Her Âlem Allah’ın Terbiyesi Altındadır
Yıldızlardan hücrelere, kelebekten galaksilere kadar her şey bir ilahi idare ve terbiye içindedir.
Hiçbir şey başıboş değil, hiçbir hareket gayesiz değil, hiçbir varlık maksatsız değildir.
Bir çiçek bile büyürken, toprağın karanlığında bir sanat, bir ölçü ve bir rızık programına tâbidir.
Bir kuşun yavrusunu beslemesi, bir annenin merhameti, bir arının bal yapması hep Rabbu’l-âlemîn isminin tecellisidir.
> “Doğrudan doğruya her âlem, Allah’ın terbiyesi altındadır.”
– Yani Allah, sadece yaratmaz; her şeyi tedbir eder, düzenler, eğitir ve maksadına ulaştırır.
Rububiyetin Hikmeti: Tesadüfe Yer Yok
Bu düzenli terbiye gösteriyor ki, kâinatta tesadüf yoktur.
Bir tohumdan koca bir ağaç çıkar. O tohumun içindeki programı yazan, ona güneşi hizmet ettiren, yağmuru vaktiyle gönderen bir Rab vardır.
O Rab, sadece “bitkilerin Rabbi” değil; aynı zamanda insanın da Rabbidir, kalbin de, duyguların da, aklın da…
İnsan bu ilahi terbiyeye açık bir mahlûktur. Rabbimiz bizi hem bedenimizle, hem ruhî ihtiyaçlarımızla, hem de ahiret için hazırlanacak yönümüzle tedricen eğitir. Bu terbiye süreci; bazen nimetle, bazen musibetle, bazen sorumlulukla karşımıza çıkar.
Kâinatın Rabbi, Senin de Rabbindir
Allah’ın rububiyeti sadece kâinatın tamamını değil, senin özel hayatını da kapsar.
Sen bir âlemsin.

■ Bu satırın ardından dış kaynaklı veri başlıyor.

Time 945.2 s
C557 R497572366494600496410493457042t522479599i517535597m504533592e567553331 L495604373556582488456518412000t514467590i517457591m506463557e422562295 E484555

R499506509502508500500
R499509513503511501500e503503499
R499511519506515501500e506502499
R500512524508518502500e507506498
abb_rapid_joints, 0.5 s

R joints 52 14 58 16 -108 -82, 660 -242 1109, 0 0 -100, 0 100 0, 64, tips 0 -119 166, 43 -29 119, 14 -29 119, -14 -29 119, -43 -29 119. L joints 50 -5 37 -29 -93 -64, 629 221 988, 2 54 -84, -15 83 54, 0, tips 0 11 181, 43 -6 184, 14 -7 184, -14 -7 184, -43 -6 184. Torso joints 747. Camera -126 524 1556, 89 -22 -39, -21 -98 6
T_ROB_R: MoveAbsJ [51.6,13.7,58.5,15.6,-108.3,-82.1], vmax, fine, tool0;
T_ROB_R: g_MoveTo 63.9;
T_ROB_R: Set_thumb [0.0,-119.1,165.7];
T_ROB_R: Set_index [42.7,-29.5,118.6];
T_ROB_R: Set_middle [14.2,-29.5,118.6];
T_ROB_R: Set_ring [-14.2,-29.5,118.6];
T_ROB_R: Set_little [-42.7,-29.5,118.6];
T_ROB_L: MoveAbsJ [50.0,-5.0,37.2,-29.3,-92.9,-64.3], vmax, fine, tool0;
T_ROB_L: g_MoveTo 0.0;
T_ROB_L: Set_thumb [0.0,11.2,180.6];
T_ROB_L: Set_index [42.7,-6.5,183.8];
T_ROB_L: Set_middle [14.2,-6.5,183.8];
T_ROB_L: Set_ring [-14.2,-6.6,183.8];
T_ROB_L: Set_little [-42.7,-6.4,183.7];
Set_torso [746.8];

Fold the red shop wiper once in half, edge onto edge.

Kalbin ayrı bir âlem, aklın başka bir âlem, vicdanın, hislerin, hayallerin bambaşka âlemler…
Ve her birinde Allah’ın tedbiri, terbiyesi ve hikmeti hükmediyor.
Sen nefes aldıkça, bir Rab seni yaşatıyor.
Ağladıkça, bir Rab seni teselli ediyor.
Yolunu kaybettiğinde, bir Rab seni tekrar kendine çağırıyor.
Bu yüzden Rabbi’l-âlemîn demek, aynı zamanda şunu demektir:
> “Ben Rabbimle başıboş değilim, sahipsiz değilim, gayesiz değilim. Her halim O’nun terbiyesi altındadır.”
Sonuç ve Özeti
“Rabbi’l-Âlemîn” ismi, Allah’ın bütün varlık âlemlerini doğrudan yönettiğini, terbiye ettiğini, kemale erdirdiğini ifade eder. Her şey, Allah’ın kudreti, ilmi, hikmeti ve rahmeti ile idare edilmektedir. Hiçbir şey başıboş, gayesiz, rastgele değildir.
Özetle:
Rab; sadece yaratan değil, idare eden, besleyen ve kemale erdirendir.
Âlemler; her varlık türünü, maddî ve manevî tüm âlemleri kapsar.
Her şey Allah’ın doğrudan idaresi ve terbiyesi altındadır.
Kâinattaki düzen ve hikmet, Allah’ın sürekli müdahalesini ve terbiyesini gösterir.
İnsan da bu rububiyetin muhatabıdır; Allah onu hem dünyada hem ahirette eğitir, geliştirir, terbiye eder.
> “Rabbi’l-Âlemîn demek: Her şeyin Rabbi benim de Rabbimdir. Ve ben yalnız değilim.”